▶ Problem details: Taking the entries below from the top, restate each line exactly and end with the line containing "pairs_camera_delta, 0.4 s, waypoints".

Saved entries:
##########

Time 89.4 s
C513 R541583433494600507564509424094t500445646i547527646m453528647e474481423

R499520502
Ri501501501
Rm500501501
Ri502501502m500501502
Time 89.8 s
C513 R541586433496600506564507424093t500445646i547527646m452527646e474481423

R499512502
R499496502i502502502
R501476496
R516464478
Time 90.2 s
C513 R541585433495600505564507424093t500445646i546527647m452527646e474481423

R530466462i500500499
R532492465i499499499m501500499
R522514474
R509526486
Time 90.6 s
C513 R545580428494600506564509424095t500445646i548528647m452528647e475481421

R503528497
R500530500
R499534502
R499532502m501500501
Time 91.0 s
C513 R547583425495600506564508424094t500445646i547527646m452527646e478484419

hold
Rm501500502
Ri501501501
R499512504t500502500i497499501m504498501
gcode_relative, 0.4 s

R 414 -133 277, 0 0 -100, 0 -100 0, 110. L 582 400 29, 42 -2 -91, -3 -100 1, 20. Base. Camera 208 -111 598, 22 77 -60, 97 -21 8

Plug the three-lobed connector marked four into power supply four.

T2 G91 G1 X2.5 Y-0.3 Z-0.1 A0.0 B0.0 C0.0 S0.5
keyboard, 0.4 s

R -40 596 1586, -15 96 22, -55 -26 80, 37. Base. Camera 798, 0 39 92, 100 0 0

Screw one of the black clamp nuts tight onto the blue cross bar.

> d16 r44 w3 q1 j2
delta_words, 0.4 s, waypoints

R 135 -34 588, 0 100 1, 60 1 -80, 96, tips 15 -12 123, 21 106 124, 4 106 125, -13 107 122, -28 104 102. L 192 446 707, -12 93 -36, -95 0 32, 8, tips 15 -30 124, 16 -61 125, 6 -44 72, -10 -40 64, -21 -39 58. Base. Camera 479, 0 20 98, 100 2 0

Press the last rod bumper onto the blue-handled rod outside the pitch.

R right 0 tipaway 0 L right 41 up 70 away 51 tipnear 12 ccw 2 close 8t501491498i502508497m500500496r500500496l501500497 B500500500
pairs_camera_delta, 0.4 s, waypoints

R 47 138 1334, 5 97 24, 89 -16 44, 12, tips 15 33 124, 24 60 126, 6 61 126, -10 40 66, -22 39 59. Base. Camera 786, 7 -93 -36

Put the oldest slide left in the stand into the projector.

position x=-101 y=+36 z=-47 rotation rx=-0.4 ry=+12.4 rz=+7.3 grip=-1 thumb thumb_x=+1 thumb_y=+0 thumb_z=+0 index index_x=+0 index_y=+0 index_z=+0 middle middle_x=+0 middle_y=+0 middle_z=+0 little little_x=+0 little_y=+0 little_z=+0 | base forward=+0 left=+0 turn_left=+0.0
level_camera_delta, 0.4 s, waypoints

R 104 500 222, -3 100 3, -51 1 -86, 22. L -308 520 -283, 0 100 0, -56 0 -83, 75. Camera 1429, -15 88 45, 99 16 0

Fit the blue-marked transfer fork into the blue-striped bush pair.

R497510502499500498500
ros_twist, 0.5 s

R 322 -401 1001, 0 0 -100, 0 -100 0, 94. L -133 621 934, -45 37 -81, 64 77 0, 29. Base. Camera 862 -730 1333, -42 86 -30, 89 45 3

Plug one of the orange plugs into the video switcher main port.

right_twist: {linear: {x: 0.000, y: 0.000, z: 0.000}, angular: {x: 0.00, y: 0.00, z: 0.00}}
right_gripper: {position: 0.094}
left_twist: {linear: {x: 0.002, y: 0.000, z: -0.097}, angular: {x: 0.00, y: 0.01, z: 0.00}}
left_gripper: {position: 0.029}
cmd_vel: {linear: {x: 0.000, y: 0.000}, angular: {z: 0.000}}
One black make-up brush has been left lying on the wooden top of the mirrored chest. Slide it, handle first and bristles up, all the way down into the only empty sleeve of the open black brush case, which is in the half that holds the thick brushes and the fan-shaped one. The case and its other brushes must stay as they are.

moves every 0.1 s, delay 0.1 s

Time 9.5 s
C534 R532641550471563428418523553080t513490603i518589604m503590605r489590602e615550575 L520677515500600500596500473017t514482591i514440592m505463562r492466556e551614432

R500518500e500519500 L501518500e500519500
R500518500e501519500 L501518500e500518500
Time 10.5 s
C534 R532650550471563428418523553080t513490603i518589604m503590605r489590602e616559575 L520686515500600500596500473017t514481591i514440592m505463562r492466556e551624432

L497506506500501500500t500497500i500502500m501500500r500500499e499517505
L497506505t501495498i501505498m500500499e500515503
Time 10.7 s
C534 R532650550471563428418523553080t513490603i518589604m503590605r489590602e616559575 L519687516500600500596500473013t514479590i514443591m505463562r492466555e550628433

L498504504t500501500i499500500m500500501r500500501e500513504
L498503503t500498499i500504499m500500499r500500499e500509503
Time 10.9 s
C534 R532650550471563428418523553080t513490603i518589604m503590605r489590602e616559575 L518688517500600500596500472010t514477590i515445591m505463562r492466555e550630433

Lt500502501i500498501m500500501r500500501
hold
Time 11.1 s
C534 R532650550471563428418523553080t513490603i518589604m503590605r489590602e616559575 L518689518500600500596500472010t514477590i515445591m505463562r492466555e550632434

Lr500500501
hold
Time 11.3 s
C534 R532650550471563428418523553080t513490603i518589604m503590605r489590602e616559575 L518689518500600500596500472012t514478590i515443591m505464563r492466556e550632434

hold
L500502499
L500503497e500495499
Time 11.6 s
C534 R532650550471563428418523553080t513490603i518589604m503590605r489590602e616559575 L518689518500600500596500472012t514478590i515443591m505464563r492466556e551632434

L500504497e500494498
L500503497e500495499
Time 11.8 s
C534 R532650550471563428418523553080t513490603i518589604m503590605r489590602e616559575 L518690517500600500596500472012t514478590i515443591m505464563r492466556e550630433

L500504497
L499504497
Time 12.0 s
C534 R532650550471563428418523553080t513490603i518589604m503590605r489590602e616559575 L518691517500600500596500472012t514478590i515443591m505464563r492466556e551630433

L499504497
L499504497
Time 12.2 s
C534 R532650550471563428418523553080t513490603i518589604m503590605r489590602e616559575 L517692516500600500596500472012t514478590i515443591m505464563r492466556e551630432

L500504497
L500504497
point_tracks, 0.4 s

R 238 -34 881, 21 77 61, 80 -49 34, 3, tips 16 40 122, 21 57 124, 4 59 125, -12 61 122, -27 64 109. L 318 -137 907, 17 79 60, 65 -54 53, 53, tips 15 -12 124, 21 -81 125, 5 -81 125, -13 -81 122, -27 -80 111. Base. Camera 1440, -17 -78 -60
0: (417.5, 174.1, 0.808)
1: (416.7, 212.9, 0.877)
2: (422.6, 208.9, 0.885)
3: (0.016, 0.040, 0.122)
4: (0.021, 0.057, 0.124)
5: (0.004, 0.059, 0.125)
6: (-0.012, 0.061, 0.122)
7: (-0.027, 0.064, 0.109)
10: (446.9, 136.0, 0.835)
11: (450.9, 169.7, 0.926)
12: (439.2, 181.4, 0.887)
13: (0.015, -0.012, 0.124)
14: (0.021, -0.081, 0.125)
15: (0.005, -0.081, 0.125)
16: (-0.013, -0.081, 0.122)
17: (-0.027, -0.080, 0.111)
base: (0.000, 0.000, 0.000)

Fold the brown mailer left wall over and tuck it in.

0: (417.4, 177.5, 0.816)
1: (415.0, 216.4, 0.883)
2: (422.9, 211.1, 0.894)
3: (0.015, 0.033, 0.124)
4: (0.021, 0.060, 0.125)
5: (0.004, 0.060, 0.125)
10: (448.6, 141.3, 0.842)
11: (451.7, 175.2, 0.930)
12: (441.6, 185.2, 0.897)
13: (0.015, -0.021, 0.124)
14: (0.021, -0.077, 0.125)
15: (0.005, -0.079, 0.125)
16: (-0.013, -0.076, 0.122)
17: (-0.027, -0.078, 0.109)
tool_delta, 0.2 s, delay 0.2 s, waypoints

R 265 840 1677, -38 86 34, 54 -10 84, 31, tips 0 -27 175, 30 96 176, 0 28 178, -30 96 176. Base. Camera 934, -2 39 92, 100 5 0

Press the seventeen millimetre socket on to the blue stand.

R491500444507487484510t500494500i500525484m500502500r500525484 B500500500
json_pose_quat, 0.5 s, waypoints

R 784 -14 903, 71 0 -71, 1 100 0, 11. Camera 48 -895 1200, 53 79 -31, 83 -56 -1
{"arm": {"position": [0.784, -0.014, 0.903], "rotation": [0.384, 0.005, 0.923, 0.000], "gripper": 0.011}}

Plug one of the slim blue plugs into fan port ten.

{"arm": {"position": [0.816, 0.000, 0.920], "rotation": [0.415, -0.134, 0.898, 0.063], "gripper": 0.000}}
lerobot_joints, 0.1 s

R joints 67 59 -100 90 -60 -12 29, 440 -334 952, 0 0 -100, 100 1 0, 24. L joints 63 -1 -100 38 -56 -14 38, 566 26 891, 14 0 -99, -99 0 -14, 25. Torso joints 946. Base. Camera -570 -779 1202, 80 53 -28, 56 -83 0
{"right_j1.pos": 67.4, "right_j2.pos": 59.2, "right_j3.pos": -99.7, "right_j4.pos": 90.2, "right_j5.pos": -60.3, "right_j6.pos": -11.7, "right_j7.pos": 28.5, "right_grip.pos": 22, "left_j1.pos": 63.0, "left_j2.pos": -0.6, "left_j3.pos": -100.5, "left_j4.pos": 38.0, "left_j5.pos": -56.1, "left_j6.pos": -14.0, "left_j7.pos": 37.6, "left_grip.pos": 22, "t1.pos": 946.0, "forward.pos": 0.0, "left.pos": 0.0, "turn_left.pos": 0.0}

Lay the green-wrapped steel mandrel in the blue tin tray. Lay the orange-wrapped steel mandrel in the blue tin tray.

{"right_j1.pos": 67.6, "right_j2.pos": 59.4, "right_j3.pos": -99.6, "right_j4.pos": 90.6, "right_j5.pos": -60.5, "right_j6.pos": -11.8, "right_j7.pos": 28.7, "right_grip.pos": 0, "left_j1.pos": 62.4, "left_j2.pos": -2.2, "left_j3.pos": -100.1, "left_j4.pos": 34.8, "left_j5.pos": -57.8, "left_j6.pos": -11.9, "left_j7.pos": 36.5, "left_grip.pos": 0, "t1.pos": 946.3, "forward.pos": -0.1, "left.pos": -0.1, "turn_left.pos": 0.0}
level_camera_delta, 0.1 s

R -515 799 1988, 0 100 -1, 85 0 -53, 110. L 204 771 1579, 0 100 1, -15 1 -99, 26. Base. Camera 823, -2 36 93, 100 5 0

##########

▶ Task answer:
Time 89.4 s
C513 R541583433494600507564509424094t500445646i547527646m453528647e474481423

R499520502
Ri501501501
Rm500501501
Ri502501502m500501502
Time 89.8 s
C513 R541586433496600506564507424093t500445646i547527646m452527646e474481423

R499512502
R499496502i502502502
R501476496
R516464478
Time 90.2 s
C513 R541585433495600505564507424093t500445646i546527647m452527646e474481423

R530466462i500500499
R532492465i499499499m501500499
R522514474
R509526486
Time 90.6 s
C513 R545580428494600506564509424095t500445646i548528647m452528647e475481421

R503528497
R500530500
R499534502
R499532502m501500501
Time 91.0 s
C513 R547583425495600506564508424094t500445646i547527646m452527646e478484419

hold
Rm501500502
Ri501501501
R499512504t500502500i497499501m504498501
gcode_relative, 0.4 s

R 414 -133 277, 0 0 -100, 0 -100 0, 110. L 582 400 29, 42 -2 -91, -3 -100 1, 20. Base. Camera 208 -111 598, 22 77 -60, 97 -21 8

Plug the three-lobed connector marked four into power supply four.

T2 G91 G1 X2.5 Y-0.3 Z-0.1 A0.0 B0.0 C0.0 S0.5
keyboard, 0.4 s

R -40 596 1586, -15 96 22, -55 -26 80, 37. Base. Camera 798, 0 39 92, 100 0 0

Screw one of the black clamp nuts tight onto the blue cross bar.

> d16 r44 w3 q1 j2
delta_words, 0.4 s, waypoints

R 135 -34 588, 0 100 1, 60 1 -80, 96, tips 15 -12 123, 21 106 124, 4 106 125, -13 107 122, -28 104 102. L 192 446 707, -12 93 -36, -95 0 32, 8, tips 15 -30 124, 16 -61 125, 6 -44 72, -10 -40 64, -21 -39 58. Base. Camera 479, 0 20 98, 100 2 0

Press the last rod bumper onto the blue-handled rod outside the pitch.

R right 0 tipaway 0 L right 41 up 70 away 51 tipnear 12 ccw 2 close 8t501491498i502508497m500500496r500500496l501500497 B500500500
pairs_camera_delta, 0.4 s, waypoints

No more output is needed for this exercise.